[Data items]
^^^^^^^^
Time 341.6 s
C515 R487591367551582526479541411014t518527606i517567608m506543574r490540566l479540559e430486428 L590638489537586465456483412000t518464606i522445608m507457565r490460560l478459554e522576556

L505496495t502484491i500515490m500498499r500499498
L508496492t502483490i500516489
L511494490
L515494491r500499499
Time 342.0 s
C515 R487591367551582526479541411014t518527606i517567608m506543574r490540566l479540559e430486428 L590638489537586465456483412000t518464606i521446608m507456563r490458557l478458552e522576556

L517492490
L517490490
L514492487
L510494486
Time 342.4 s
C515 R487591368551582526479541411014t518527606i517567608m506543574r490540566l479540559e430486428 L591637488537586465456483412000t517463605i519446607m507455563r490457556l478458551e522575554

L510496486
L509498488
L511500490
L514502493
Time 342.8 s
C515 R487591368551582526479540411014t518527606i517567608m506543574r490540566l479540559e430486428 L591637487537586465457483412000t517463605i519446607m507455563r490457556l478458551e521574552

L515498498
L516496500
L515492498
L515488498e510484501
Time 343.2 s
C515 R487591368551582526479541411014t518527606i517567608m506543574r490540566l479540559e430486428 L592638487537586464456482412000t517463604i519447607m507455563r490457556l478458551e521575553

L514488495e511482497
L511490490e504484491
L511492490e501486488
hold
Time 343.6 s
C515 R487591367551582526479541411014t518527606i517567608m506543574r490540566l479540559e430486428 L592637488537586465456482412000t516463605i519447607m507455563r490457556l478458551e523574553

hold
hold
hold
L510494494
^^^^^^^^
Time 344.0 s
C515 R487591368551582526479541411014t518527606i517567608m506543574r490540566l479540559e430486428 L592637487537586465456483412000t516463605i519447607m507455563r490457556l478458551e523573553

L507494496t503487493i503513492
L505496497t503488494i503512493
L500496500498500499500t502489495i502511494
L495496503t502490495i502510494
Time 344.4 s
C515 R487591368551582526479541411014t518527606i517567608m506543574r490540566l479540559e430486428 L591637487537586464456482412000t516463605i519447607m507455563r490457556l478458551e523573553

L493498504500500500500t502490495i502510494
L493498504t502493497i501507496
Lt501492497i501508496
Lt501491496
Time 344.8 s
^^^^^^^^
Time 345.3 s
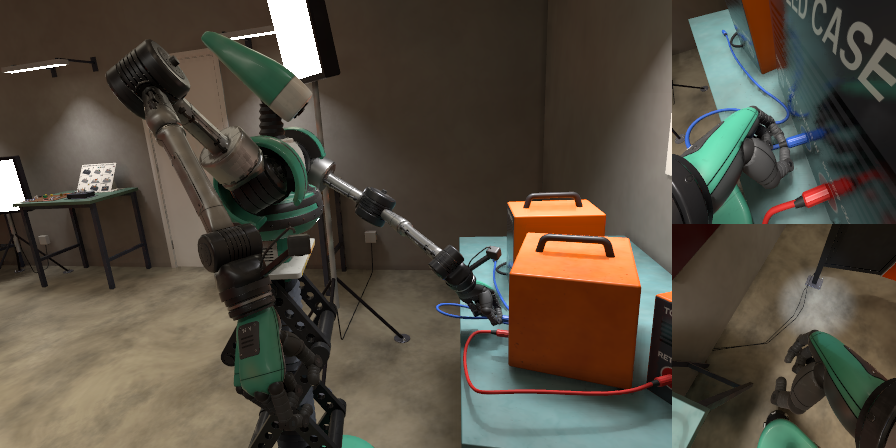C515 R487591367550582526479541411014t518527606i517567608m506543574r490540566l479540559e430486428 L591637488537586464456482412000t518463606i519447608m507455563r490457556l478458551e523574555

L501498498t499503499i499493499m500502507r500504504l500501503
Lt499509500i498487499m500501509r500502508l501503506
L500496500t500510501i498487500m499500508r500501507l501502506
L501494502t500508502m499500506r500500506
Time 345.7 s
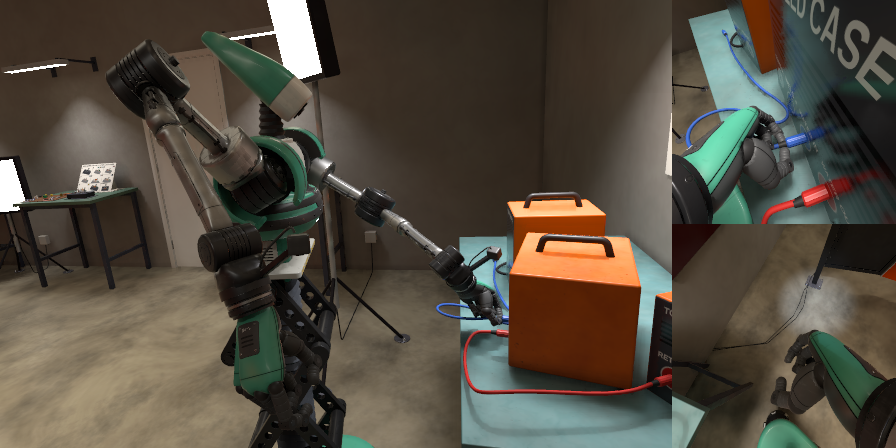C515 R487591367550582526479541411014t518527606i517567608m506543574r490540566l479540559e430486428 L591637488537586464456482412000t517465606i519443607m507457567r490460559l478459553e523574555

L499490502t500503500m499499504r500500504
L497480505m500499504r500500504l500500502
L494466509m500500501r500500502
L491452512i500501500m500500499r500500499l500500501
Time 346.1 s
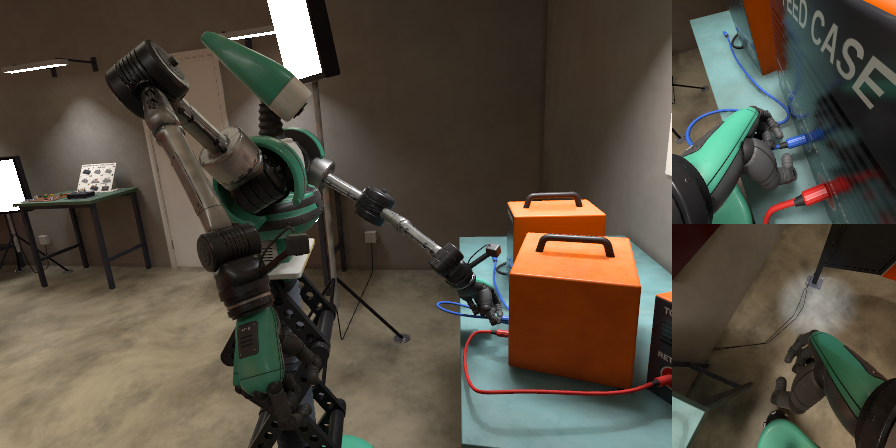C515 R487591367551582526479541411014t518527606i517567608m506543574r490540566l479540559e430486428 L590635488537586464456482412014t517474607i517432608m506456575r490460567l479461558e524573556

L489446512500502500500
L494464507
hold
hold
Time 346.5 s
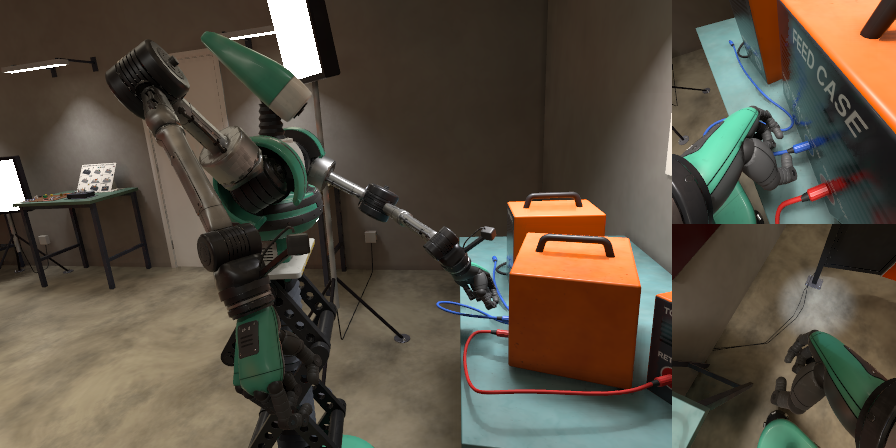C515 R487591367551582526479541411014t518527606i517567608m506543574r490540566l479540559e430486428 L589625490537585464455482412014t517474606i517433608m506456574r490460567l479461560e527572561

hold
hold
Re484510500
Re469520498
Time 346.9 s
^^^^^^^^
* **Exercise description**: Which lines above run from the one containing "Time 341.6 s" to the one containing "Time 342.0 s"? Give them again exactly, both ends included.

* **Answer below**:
Time 341.6 s
C515 R487591367551582526479541411014t518527606i517567608m506543574r490540566l479540559e430486428 L590638489537586465456483412000t518464606i522445608m507457565r490460560l478459554e522576556

L505496495t502484491i500515490m500498499r500499498
L508496492t502483490i500516489
L511494490
L515494491r500499499
Time 342.0 s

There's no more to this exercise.